Duan et al. proposed a WGM lasing-based LC soft-matter microfiber biosensor to implement the real-time, quantitative, and sensitive monitoring of lipase (Figure 10c), hydrogen peroxide, and catalase (Figure 10d) [136,137]. Since the cylindrically-structured LC microfiber resonator had the advantages of large sensing range and excellent potential for distributed detection of biochemical reactions, as well as outstanding flexibility and biocompatibility, 5CB microfibers were selected as components to fabricate optical microcavities in the biosensing experiment. Dodecaldehyde-doped 5CB was coated on the surface of polymethyl methacrylate (PMMA) to prepare functionalized 5CB microfibers. The spectral shift of the WGM laser was used as an effective indicator to detect the concentration of the target substance.
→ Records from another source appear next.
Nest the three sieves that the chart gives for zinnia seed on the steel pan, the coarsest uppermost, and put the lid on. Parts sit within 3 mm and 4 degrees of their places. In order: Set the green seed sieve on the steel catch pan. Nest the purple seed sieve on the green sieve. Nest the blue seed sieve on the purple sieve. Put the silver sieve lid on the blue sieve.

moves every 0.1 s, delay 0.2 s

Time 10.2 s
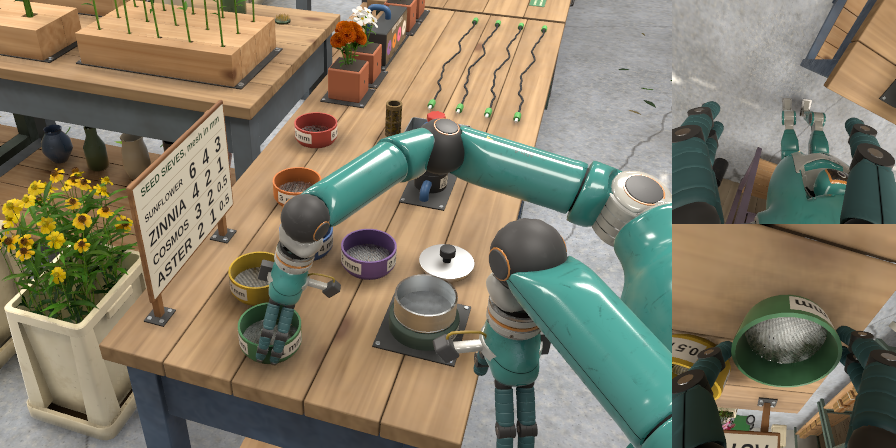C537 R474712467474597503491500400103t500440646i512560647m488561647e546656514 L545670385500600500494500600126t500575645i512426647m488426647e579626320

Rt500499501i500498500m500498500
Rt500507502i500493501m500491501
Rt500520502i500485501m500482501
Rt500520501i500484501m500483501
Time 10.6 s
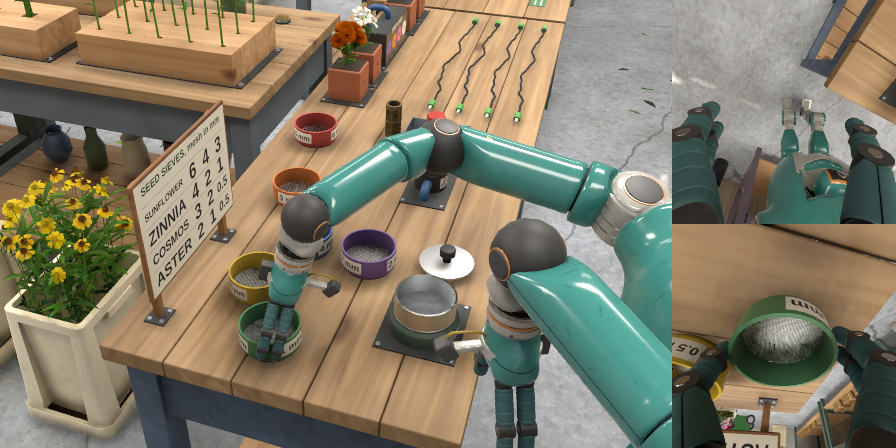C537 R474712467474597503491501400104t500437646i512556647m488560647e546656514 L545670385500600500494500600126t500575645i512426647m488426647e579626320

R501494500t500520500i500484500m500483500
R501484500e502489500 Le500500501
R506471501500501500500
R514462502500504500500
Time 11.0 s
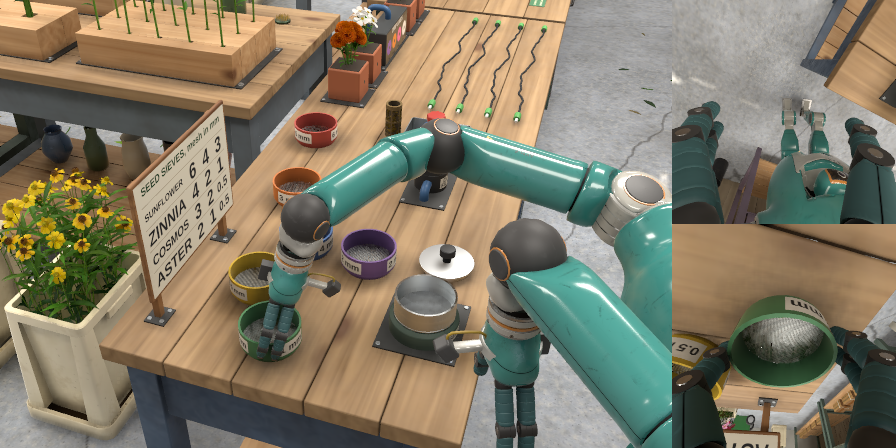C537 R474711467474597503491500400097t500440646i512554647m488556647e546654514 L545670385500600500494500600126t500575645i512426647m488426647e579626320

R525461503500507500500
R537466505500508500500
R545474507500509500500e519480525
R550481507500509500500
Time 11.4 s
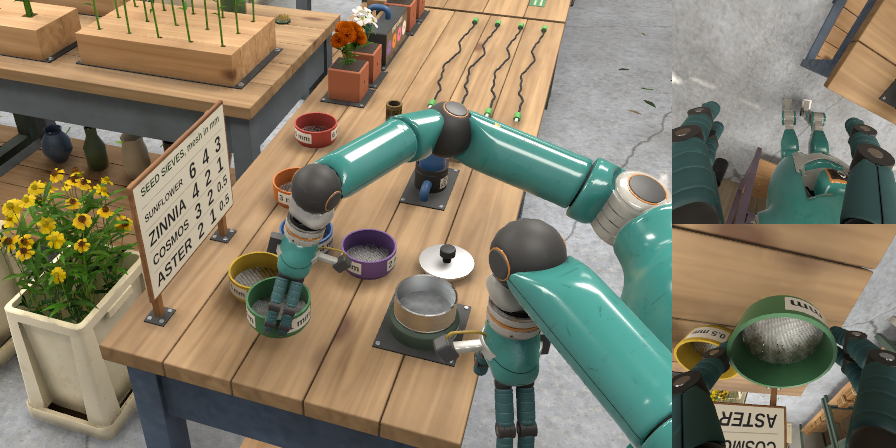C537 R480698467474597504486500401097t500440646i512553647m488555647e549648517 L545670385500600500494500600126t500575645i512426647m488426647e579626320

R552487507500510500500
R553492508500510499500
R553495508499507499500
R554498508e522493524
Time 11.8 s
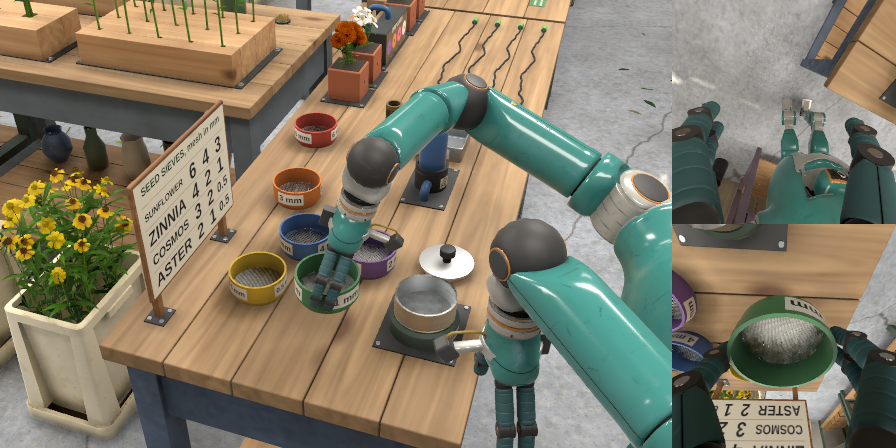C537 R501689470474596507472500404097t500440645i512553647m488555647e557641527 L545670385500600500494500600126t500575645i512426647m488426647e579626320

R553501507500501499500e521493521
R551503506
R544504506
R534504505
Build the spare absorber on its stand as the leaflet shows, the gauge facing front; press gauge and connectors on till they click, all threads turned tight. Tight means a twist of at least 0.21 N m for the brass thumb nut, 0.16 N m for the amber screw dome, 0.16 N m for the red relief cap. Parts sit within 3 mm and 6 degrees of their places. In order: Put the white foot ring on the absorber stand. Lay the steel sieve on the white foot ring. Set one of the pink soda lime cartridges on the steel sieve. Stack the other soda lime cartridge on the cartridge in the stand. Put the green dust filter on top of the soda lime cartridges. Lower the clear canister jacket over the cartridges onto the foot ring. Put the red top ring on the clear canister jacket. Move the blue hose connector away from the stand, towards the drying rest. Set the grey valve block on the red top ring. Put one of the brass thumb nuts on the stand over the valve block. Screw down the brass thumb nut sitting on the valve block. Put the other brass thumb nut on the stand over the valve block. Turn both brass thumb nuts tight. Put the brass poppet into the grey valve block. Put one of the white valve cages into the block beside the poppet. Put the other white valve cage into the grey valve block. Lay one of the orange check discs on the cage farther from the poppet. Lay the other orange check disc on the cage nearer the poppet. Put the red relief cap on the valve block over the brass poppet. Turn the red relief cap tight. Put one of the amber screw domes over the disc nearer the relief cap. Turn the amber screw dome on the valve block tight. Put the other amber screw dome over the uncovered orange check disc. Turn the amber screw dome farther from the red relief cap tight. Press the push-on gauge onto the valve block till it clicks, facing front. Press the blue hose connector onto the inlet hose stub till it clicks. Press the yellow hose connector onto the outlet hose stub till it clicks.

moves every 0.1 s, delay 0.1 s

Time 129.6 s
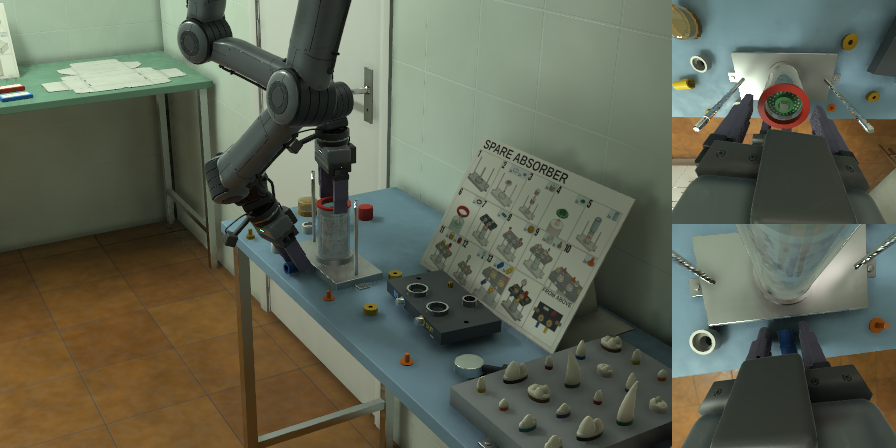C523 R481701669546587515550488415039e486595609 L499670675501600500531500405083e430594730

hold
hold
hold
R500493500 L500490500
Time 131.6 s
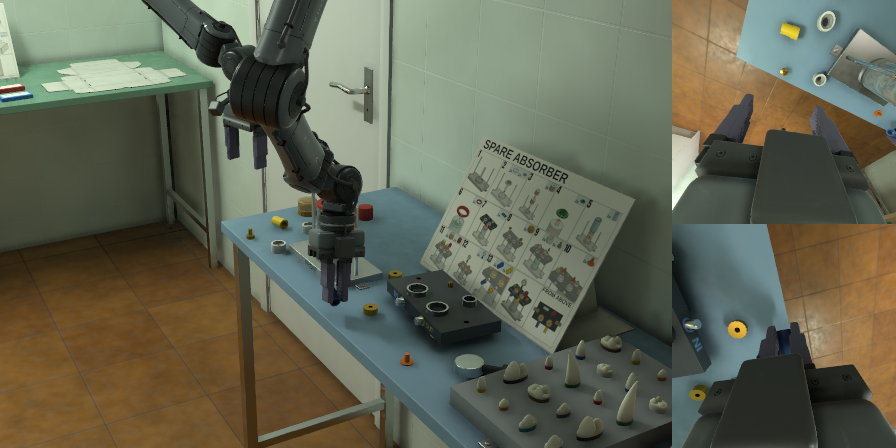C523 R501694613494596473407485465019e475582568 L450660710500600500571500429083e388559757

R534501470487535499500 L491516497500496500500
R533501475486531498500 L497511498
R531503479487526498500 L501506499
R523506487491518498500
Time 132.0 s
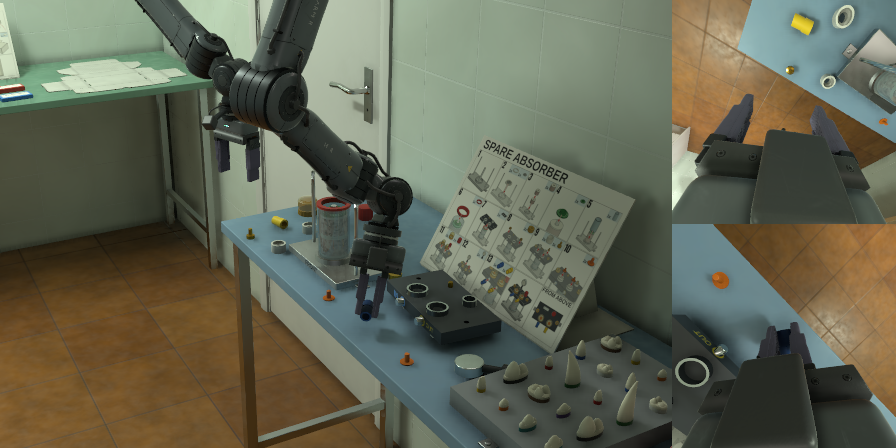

Experiments on lipase achieved a detection limit of 0.01 μ g mL 1 , while experiments on hydrogen peroxide and catalase achieved detection limits of 0.26 μ M and 1 ng mL 1 , respectively. Eventually, an integrated distributed biochemical sensing platform based on soft-matter microfibers becomes feasible.
In addition to microbubble cavities, other optofluidic devices, e.g., liquid-core optical ring-cavities, can also employ LCs to realize the double-amplification biosensing. The small wall thickness of microbubble cavities and the liquid-core optical ring-cavities enable the external evanescent field to be fully coupled into the cavities [138,139]. As a result, when the biological solution enters the evanescent field region, the effective refractive index of the resonant mode varies more obviously, which can significantly improve the sensitivity against the substance under test. Although at present there have not been many LC-based optofluidic biosensors reported in practical applications, this novel sensing platform provides a new solution for the detection of biomolecules with a lower detection threshold than conventional techniques. This could bring a new research and development direction in the biosensing areas.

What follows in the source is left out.